語源
越生の地名由来には諸説ありますが、越生町の公式案内では、平野と山地の接点に位置し、秩父方面へも上州方面へも尾根や峠を越える必要があることから、これに由来する「尾根越し(おねごし)」が「尾越し(おごし)」へ変化したという説が有力とされています。
また、古くは「越生郷」の地名が見られ、柳田國男は「峯越(ヲゴシ)」の意味ではないかと述べています。いずれも、山地を越えて行き来する土地柄を反映した地名と考えられます。
歴史的変遷
| 時代 | 呼称 | 備考 |
|---|---|---|
| 鎌倉 | 越生郷 | 古い地名として伝わる |
| 江戸 | 越生 | 村名・地域名として定着 |
| 明治 | 越生町 | 町制施行後の名称 |
| 昭和 | 越生町 | 現行の町名として継続 |
地名の特徴
越生町は外秩父山地と関東平野の境にあり、町域の多くが山地です。こうした地形は、同じく「越」を含む地名に見られる「越谷」「川越」「越前」などと同様、越える・峠を越すといった地形的な意味合いを連想させます。

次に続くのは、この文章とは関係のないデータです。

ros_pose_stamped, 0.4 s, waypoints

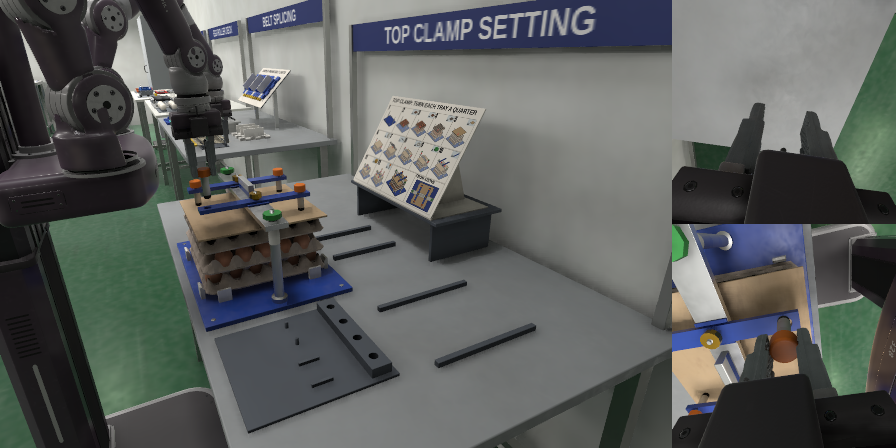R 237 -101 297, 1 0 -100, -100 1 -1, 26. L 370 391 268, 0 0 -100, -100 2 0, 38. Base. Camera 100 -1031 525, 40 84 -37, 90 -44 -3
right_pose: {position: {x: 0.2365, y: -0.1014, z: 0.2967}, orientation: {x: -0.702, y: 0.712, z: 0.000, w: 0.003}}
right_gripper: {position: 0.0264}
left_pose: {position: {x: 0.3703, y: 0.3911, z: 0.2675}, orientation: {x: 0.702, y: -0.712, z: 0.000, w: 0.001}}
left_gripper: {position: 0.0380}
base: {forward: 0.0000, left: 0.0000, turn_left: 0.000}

また、町名の読みは「おごせ」で、漢字表記と読みの対応が難しい難読地名として知られています。町内には越生駅や越生梅林など、町名を冠した施設・観光地も多く、地名としての認知度は高い地域です。
特産・名物
越生町は梅とゆずの産地として埼玉県内随一の生産量を誇ります。関東三大梅林の一つに数えられる越生梅林には、樹齢670年を超える古木「魁雪」をはじめ約1,000本の梅が植えられており、梅林周辺を含めると開花期には約20,000本もの梅が咲き誇ります。越生の梅は果肉が厚いことで知られ、栽培面積・収穫量ともに県内随一。5月下旬から6月下旬にかけて出荷シーズンを迎えます。
ゆずも越生町を代表する特産品で、収穫量・出荷量は県内トップクラスです。越生のゆずは香りの高さと果肉の厚さが特徴とされ、11月中旬から12月下旬にかけて出荷されます。梅・ゆず両方を活かした加工品が豊富で、梅干し・梅酒・梅ジュース・梅ジャム・ゆず羊羹・ゆずジャム・ゆずの里飲料「ゆず之介」などが町を代表する名産品として親しまれています。
ふるさと納税の返礼品としては、梅こだわり4種詰め合わせセット・梅ジュースセット・梅酒・ゆず関連加工品セットなどが揃っており、梅とゆずの里・越生の魅力を全国へ届けています。